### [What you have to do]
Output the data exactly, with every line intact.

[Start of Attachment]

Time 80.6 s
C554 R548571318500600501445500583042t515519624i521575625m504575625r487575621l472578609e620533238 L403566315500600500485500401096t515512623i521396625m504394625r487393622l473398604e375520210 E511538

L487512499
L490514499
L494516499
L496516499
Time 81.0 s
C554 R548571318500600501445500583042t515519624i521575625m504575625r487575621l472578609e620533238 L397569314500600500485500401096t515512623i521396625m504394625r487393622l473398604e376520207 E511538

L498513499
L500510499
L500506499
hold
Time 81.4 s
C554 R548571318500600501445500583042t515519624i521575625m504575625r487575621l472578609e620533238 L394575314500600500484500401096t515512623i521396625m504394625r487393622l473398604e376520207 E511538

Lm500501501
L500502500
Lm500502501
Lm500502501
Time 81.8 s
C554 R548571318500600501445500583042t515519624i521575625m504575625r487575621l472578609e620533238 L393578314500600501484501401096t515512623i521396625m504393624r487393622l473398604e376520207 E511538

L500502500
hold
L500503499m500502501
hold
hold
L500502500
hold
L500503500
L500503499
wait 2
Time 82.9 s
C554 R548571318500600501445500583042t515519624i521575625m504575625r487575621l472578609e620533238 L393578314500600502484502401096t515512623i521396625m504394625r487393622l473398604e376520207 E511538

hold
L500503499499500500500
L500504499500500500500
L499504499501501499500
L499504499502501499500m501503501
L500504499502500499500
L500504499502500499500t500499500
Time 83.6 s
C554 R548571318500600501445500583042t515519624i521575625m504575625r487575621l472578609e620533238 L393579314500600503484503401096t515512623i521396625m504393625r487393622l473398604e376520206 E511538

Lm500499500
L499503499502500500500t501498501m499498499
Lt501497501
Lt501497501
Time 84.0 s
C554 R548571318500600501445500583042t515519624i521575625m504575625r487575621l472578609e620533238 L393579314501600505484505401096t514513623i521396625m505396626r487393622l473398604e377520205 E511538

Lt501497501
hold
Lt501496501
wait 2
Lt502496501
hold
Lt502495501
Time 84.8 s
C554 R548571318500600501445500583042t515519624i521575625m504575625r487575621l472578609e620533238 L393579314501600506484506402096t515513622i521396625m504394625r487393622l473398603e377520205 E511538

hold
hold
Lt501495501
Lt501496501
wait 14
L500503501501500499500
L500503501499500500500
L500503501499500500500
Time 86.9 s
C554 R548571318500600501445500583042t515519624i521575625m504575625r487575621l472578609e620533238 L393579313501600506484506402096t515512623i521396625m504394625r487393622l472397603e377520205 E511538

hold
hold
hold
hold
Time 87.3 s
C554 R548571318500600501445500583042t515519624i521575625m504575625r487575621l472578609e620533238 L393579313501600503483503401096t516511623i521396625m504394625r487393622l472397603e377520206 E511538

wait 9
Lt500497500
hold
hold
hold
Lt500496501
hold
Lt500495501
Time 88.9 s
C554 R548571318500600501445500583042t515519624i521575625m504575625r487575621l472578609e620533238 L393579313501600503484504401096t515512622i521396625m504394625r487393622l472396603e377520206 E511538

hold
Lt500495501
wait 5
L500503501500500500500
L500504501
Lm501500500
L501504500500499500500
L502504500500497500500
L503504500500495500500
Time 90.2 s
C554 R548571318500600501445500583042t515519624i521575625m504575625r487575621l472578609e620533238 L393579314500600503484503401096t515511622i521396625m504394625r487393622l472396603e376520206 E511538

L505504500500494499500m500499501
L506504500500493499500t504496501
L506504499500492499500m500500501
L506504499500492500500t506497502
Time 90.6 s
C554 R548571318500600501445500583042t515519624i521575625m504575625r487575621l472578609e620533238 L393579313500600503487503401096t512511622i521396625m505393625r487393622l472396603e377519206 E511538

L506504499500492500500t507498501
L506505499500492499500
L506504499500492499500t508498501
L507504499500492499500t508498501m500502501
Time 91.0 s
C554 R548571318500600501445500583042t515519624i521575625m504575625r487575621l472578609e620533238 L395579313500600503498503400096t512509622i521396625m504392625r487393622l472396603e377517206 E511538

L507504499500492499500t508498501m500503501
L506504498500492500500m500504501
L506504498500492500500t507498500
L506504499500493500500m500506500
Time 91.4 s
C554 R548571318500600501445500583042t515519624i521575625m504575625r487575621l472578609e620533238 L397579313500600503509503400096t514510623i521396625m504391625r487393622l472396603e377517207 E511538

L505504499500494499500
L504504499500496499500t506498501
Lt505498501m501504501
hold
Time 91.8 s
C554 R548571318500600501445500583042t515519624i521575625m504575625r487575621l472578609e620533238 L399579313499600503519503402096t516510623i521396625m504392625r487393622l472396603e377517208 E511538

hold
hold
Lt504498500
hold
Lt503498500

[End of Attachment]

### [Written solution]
Time 80.6 s
C554 R548571318500600501445500583042t515519624i521575625m504575625r487575621l472578609e620533238 L403566315500600500485500401096t515512623i521396625m504394625r487393622l473398604e375520210 E511538

L487512499
L490514499
L494516499
L496516499
Time 81.0 s
C554 R548571318500600501445500583042t515519624i521575625m504575625r487575621l472578609e620533238 L397569314500600500485500401096t515512623i521396625m504394625r487393622l473398604e376520207 E511538

L498513499
L500510499
L500506499
hold
Time 81.4 s
C554 R548571318500600501445500583042t515519624i521575625m504575625r487575621l472578609e620533238 L394575314500600500484500401096t515512623i521396625m504394625r487393622l473398604e376520207 E511538

Lm500501501
L500502500
Lm500502501
Lm500502501
Time 81.8 s
C554 R548571318500600501445500583042t515519624i521575625m504575625r487575621l472578609e620533238 L393578314500600501484501401096t515512623i521396625m504393624r487393622l473398604e376520207 E511538

L500502500
hold
L500503499m500502501
hold
hold
L500502500
hold
L500503500
L500503499
wait 2
Time 82.9 s
C554 R548571318500600501445500583042t515519624i521575625m504575625r487575621l472578609e620533238 L393578314500600502484502401096t515512623i521396625m504394625r487393622l473398604e376520207 E511538

hold
L500503499499500500500
L500504499500500500500
L499504499501501499500
L499504499502501499500m501503501
L500504499502500499500
L500504499502500499500t500499500
Time 83.6 s
C554 R548571318500600501445500583042t515519624i521575625m504575625r487575621l472578609e620533238 L393579314500600503484503401096t515512623i521396625m504393625r487393622l473398604e376520206 E511538

Lm500499500
L499503499502500500500t501498501m499498499
Lt501497501
Lt501497501
Time 84.0 s
C554 R548571318500600501445500583042t515519624i521575625m504575625r487575621l472578609e620533238 L393579314501600505484505401096t514513623i521396625m505396626r487393622l473398604e377520205 E511538

Lt501497501
hold
Lt501496501
wait 2
Lt502496501
hold
Lt502495501
Time 84.8 s
C554 R548571318500600501445500583042t515519624i521575625m504575625r487575621l472578609e620533238 L393579314501600506484506402096t515513622i521396625m504394625r487393622l473398603e377520205 E511538

hold
hold
Lt501495501
Lt501496501
wait 14
L500503501501500499500
L500503501499500500500
L500503501499500500500
Time 86.9 s
C554 R548571318500600501445500583042t515519624i521575625m504575625r487575621l472578609e620533238 L393579313501600506484506402096t515512623i521396625m504394625r487393622l472397603e377520205 E511538

hold
hold
hold
hold
Time 87.3 s
C554 R548571318500600501445500583042t515519624i521575625m504575625r487575621l472578609e620533238 L393579313501600503483503401096t516511623i521396625m504394625r487393622l472397603e377520206 E511538

wait 9
Lt500497500
hold
hold
hold
Lt500496501
hold
Lt500495501
Time 88.9 s
C554 R548571318500600501445500583042t515519624i521575625m504575625r487575621l472578609e620533238 L393579313501600503484504401096t515512622i521396625m504394625r487393622l472396603e377520206 E511538

hold
Lt500495501
wait 5
L500503501500500500500
L500504501
Lm501500500
L501504500500499500500
L502504500500497500500
L503504500500495500500
Time 90.2 s
C554 R548571318500600501445500583042t515519624i521575625m504575625r487575621l472578609e620533238 L393579314500600503484503401096t515511622i521396625m504394625r487393622l472396603e376520206 E511538

L505504500500494499500m500499501
L506504500500493499500t504496501
L506504499500492499500m500500501
L506504499500492500500t506497502
Time 90.6 s
C554 R548571318500600501445500583042t515519624i521575625m504575625r487575621l472578609e620533238 L393579313500600503487503401096t512511622i521396625m505393625r487393622l472396603e377519206 E511538

L506504499500492500500t507498501
L506505499500492499500
L506504499500492499500t508498501
L507504499500492499500t508498501m500502501
Time 91.0 s
C554 R548571318500600501445500583042t515519624i521575625m504575625r487575621l472578609e620533238 L395579313500600503498503400096t512509622i521396625m504392625r487393622l472396603e377517206 E511538

L507504499500492499500t508498501m500503501
L506504498500492500500m500504501
L506504498500492500500t507498500
L506504499500493500500m500506500
Time 91.4 s
C554 R548571318500600501445500583042t515519624i521575625m504575625r487575621l472578609e620533238 L397579313500600503509503400096t514510623i521396625m504391625r487393622l472396603e377517207 E511538

L505504499500494499500
L504504499500496499500t506498501
Lt505498501m501504501
hold
Time 91.8 s
C554 R548571318500600501445500583042t515519624i521575625m504575625r487575621l472578609e620533238 L399579313499600503519503402096t516510623i521396625m504392625r487393622l472396603e377517208 E511538

hold
hold
Lt504498500
hold
Lt503498500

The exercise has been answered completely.